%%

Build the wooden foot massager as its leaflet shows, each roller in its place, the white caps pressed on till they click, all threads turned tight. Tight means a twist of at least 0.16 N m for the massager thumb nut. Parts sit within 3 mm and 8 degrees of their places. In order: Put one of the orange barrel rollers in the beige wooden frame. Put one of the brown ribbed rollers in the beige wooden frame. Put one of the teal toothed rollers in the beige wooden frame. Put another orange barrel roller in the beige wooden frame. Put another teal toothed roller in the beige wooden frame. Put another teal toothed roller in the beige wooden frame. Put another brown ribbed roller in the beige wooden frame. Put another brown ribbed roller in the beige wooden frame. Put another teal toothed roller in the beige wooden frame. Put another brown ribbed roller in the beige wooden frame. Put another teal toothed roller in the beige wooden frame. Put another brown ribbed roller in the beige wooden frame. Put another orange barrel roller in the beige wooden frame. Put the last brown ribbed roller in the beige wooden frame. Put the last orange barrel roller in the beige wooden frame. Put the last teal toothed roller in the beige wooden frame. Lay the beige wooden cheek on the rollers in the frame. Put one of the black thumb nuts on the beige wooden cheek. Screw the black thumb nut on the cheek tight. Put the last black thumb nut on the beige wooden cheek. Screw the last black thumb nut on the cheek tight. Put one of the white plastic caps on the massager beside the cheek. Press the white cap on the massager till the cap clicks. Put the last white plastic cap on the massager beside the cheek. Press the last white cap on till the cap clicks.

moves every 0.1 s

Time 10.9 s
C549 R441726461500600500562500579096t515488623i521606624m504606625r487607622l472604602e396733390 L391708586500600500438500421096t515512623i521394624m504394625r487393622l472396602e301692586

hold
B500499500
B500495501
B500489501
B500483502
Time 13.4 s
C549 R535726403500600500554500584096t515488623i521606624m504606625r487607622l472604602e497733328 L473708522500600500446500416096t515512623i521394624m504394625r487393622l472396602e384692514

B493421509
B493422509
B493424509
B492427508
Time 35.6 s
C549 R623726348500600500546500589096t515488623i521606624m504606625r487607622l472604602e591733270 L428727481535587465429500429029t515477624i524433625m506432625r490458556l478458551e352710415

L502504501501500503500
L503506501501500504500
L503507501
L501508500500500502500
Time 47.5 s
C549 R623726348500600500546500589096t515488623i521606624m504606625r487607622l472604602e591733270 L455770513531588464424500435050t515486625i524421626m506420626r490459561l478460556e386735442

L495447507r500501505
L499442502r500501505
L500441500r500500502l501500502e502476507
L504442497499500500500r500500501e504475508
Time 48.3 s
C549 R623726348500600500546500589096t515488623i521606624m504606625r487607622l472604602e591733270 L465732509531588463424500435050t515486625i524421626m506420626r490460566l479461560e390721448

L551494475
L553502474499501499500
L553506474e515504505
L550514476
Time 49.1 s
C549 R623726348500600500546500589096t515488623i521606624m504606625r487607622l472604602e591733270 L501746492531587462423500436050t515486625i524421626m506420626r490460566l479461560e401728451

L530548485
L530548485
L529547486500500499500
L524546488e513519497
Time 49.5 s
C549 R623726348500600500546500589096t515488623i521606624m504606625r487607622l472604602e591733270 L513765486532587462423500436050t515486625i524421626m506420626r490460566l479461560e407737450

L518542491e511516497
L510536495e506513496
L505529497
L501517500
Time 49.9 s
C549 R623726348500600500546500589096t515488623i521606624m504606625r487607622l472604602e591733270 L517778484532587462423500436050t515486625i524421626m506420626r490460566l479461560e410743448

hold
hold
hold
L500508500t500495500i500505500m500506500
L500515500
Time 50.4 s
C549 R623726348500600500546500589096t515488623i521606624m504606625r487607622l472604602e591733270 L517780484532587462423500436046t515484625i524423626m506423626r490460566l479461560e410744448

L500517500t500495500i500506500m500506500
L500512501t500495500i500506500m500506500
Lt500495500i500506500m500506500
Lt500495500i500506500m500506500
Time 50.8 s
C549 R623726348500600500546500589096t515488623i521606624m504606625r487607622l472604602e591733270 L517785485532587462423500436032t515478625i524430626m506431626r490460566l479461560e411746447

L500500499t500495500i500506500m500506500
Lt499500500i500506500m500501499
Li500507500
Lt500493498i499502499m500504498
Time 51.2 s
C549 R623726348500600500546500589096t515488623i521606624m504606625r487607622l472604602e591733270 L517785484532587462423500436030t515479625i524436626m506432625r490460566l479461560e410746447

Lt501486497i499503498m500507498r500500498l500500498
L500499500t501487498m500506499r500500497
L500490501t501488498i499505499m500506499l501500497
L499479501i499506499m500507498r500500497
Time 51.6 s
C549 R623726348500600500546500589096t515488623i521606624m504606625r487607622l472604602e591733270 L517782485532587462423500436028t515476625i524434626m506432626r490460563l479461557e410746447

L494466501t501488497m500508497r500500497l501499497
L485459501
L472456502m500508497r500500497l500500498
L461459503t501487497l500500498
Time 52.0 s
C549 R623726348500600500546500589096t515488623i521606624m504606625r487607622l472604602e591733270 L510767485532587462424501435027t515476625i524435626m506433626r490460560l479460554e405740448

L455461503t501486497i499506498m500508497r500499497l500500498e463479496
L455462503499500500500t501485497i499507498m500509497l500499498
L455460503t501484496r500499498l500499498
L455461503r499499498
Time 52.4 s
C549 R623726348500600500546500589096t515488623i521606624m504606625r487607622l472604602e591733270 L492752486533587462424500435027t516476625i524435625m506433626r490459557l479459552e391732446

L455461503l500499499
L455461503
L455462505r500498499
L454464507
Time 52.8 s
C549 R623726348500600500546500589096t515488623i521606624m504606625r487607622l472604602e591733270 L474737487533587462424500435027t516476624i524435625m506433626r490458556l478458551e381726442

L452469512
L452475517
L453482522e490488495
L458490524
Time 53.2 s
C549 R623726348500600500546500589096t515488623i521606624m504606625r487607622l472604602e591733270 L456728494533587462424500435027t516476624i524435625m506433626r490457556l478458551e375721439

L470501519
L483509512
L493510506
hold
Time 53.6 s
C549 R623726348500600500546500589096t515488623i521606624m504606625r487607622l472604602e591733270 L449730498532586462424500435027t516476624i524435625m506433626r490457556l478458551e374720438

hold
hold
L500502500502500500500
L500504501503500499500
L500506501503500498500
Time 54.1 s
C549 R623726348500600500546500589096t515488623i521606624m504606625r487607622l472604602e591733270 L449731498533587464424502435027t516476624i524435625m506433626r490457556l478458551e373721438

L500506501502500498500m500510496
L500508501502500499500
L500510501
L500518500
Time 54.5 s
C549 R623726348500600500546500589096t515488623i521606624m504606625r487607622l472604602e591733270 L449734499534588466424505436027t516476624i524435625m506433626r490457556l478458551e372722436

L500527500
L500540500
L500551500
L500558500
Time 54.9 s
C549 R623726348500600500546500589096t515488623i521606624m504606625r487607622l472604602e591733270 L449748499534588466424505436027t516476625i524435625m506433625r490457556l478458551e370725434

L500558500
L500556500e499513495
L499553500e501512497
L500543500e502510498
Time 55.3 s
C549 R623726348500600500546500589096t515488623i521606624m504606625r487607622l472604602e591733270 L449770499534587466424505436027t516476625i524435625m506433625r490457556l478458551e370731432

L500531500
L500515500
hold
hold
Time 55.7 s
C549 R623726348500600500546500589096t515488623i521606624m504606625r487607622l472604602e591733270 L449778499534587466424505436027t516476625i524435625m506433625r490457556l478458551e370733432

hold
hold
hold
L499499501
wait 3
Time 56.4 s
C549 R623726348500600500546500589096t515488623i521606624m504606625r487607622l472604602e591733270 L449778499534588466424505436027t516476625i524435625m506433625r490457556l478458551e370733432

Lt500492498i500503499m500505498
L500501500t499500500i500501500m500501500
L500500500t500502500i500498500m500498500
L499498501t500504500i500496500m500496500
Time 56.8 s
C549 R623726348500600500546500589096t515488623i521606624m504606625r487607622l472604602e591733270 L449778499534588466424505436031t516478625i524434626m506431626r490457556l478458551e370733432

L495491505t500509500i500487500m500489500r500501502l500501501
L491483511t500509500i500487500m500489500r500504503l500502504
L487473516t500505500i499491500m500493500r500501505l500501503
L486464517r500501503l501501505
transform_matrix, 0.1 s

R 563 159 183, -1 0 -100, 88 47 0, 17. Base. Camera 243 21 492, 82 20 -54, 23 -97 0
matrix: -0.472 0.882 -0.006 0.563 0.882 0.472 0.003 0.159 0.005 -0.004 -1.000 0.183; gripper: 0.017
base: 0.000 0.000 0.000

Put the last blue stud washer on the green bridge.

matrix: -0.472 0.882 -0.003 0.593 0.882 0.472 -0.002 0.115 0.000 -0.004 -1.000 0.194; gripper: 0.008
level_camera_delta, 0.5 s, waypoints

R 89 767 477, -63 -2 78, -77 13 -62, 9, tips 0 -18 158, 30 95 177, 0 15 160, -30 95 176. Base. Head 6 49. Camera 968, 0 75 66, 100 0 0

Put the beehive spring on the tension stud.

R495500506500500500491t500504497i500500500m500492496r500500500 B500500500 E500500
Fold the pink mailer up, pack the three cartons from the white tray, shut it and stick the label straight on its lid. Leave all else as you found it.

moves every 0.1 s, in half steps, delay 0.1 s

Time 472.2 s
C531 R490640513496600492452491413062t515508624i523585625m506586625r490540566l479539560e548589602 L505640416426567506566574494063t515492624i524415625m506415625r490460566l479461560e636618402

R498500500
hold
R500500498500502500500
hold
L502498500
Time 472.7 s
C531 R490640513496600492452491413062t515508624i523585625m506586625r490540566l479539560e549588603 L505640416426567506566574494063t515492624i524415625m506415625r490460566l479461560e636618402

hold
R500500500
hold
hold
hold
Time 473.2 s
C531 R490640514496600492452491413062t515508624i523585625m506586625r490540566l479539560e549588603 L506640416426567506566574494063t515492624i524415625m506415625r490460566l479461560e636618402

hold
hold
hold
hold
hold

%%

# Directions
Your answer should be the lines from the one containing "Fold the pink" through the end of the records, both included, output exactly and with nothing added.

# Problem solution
Fold the pink mailer up, pack the three cartons from the white tray, shut it and stick the label straight on its lid. Leave all else as you found it.

moves every 0.1 s, in half steps, delay 0.1 s

Time 472.2 s
C531 R490640513496600492452491413062t515508624i523585625m506586625r490540566l479539560e548589602 L505640416426567506566574494063t515492624i524415625m506415625r490460566l479461560e636618402

R498500500
hold
R500500498500502500500
hold
L502498500
Time 472.7 s
C531 R490640513496600492452491413062t515508624i523585625m506586625r490540566l479539560e549588603 L505640416426567506566574494063t515492624i524415625m506415625r490460566l479461560e636618402

hold
R500500500
hold
hold
hold
Time 473.2 s
C531 R490640514496600492452491413062t515508624i523585625m506586625r490540566l479539560e549588603 L506640416426567506566574494063t515492624i524415625m506415625r490460566l479461560e636618402

hold
hold
hold
hold
hold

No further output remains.